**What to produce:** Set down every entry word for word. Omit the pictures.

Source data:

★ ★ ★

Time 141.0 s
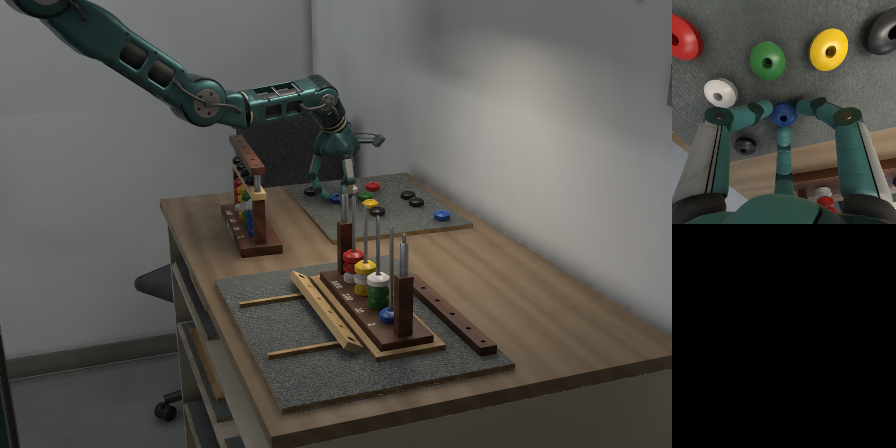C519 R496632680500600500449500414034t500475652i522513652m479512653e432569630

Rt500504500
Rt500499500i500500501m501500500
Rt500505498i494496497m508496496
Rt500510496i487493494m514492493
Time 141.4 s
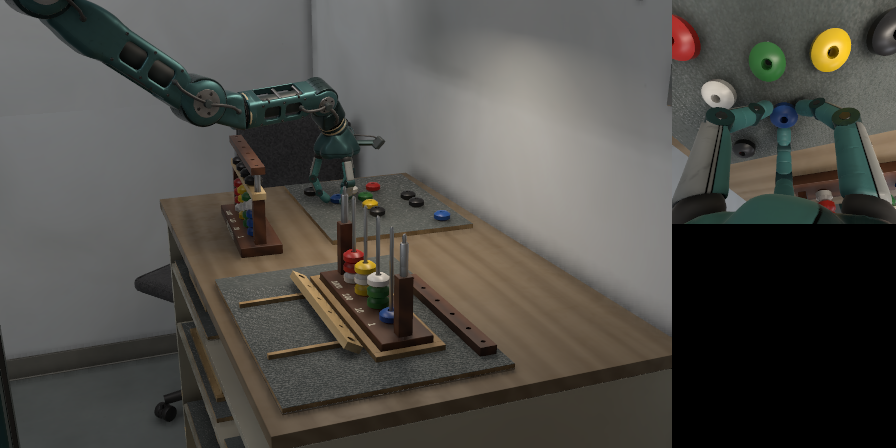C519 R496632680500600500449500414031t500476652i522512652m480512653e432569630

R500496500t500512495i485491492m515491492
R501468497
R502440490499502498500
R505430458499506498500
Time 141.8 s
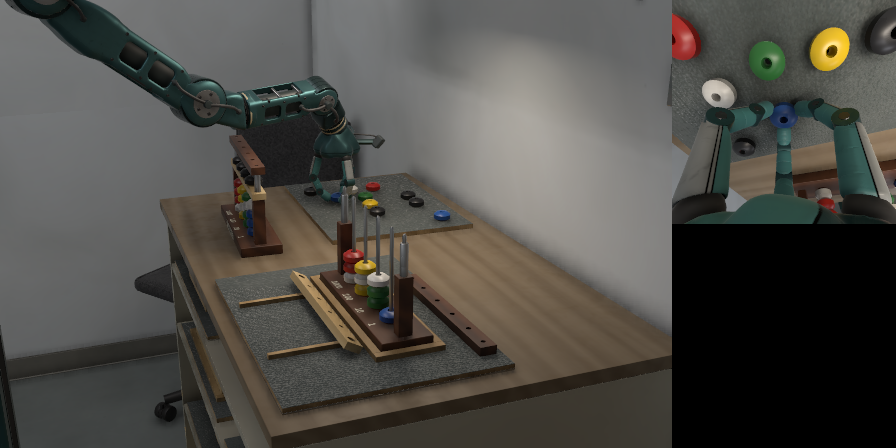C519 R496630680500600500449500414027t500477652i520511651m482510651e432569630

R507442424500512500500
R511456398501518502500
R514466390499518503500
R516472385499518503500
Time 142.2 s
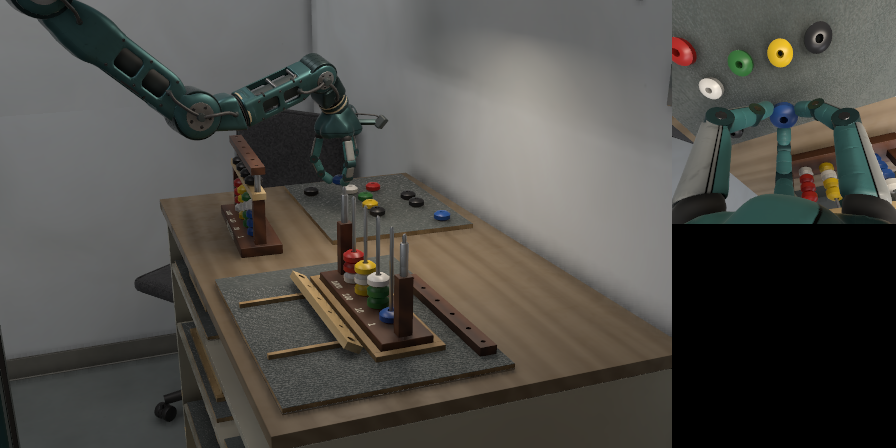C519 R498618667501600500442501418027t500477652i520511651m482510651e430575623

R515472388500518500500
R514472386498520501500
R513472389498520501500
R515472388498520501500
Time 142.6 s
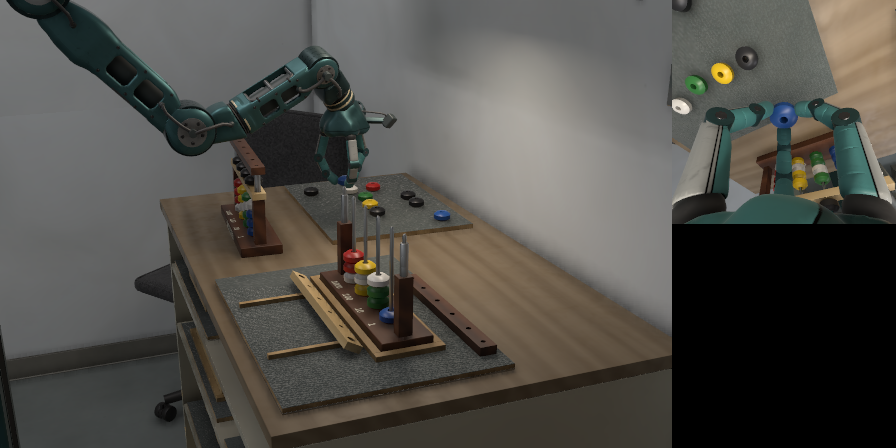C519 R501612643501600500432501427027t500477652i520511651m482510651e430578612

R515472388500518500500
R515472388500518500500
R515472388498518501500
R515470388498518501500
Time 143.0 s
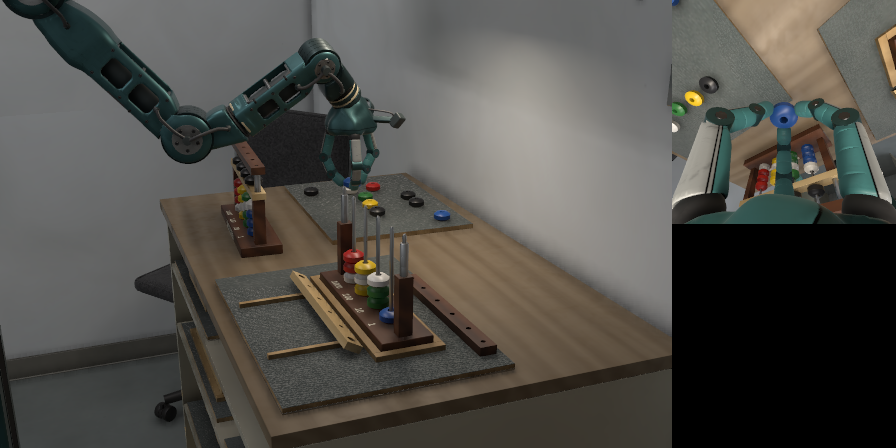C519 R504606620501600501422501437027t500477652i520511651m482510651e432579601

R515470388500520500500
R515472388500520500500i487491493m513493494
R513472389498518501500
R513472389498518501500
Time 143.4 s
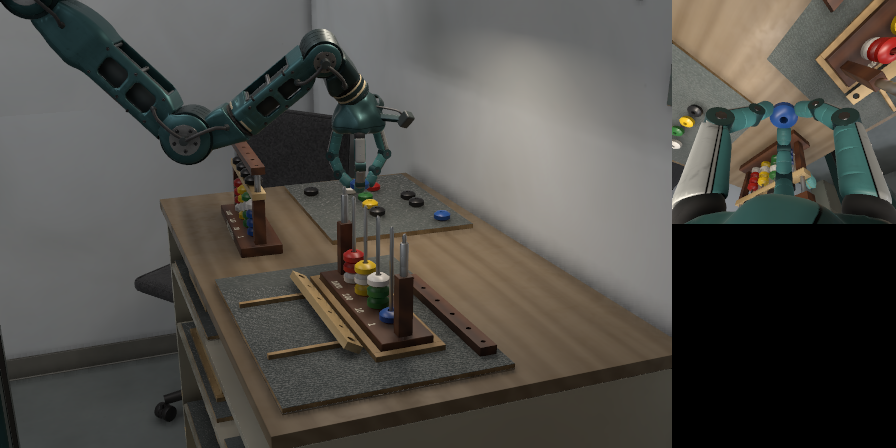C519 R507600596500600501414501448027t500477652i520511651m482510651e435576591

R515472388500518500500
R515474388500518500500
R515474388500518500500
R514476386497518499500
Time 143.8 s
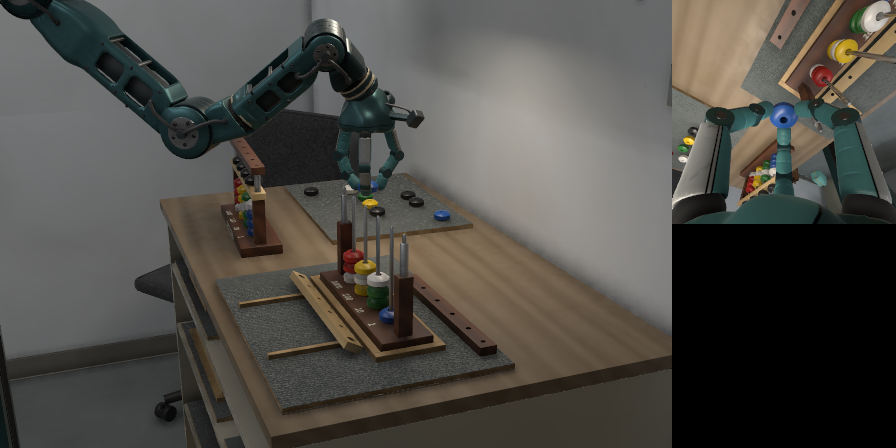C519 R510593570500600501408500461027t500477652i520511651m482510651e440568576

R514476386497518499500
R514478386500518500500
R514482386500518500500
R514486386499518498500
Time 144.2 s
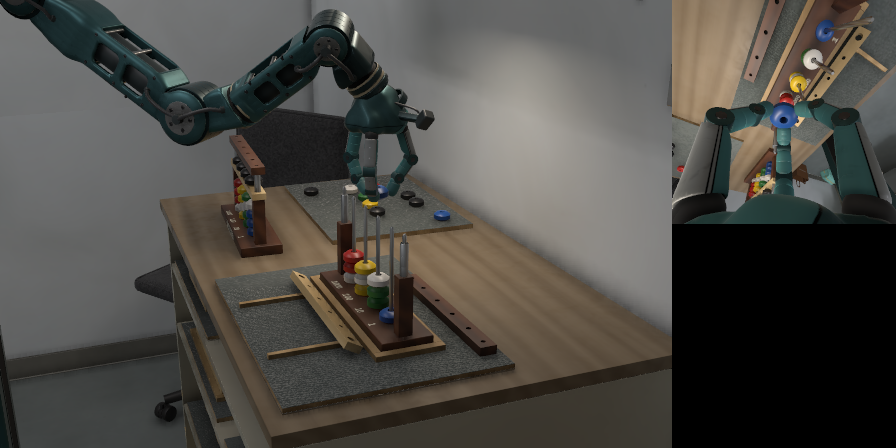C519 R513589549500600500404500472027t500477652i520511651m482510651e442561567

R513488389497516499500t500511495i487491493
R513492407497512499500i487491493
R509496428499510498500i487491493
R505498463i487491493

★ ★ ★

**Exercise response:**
Time 141.0 s
C519 R496632680500600500449500414034t500475652i522513652m479512653e432569630

Rt500504500
Rt500499500i500500501m501500500
Rt500505498i494496497m508496496
Rt500510496i487493494m514492493
Time 141.4 s
C519 R496632680500600500449500414031t500476652i522512652m480512653e432569630

R500496500t500512495i485491492m515491492
R501468497
R502440490499502498500
R505430458499506498500
Time 141.8 s
C519 R496630680500600500449500414027t500477652i520511651m482510651e432569630

R507442424500512500500
R511456398501518502500
R514466390499518503500
R516472385499518503500
Time 142.2 s
C519 R498618667501600500442501418027t500477652i520511651m482510651e430575623

R515472388500518500500
R514472386498520501500
R513472389498520501500
R515472388498520501500
Time 142.6 s
C519 R501612643501600500432501427027t500477652i520511651m482510651e430578612

R515472388500518500500
R515472388500518500500
R515472388498518501500
R515470388498518501500
Time 143.0 s
C519 R504606620501600501422501437027t500477652i520511651m482510651e432579601

R515470388500520500500
R515472388500520500500i487491493m513493494
R513472389498518501500
R513472389498518501500
Time 143.4 s
C519 R507600596500600501414501448027t500477652i520511651m482510651e435576591

R515472388500518500500
R515474388500518500500
R515474388500518500500
R514476386497518499500
Time 143.8 s
C519 R510593570500600501408500461027t500477652i520511651m482510651e440568576

R514476386497518499500
R514478386500518500500
R514482386500518500500
R514486386499518498500
Time 144.2 s
C519 R513589549500600500404500472027t500477652i520511651m482510651e442561567

R513488389497516499500t500511495i487491493
R513492407497512499500i487491493
R509496428499510498500i487491493
R505498463i487491493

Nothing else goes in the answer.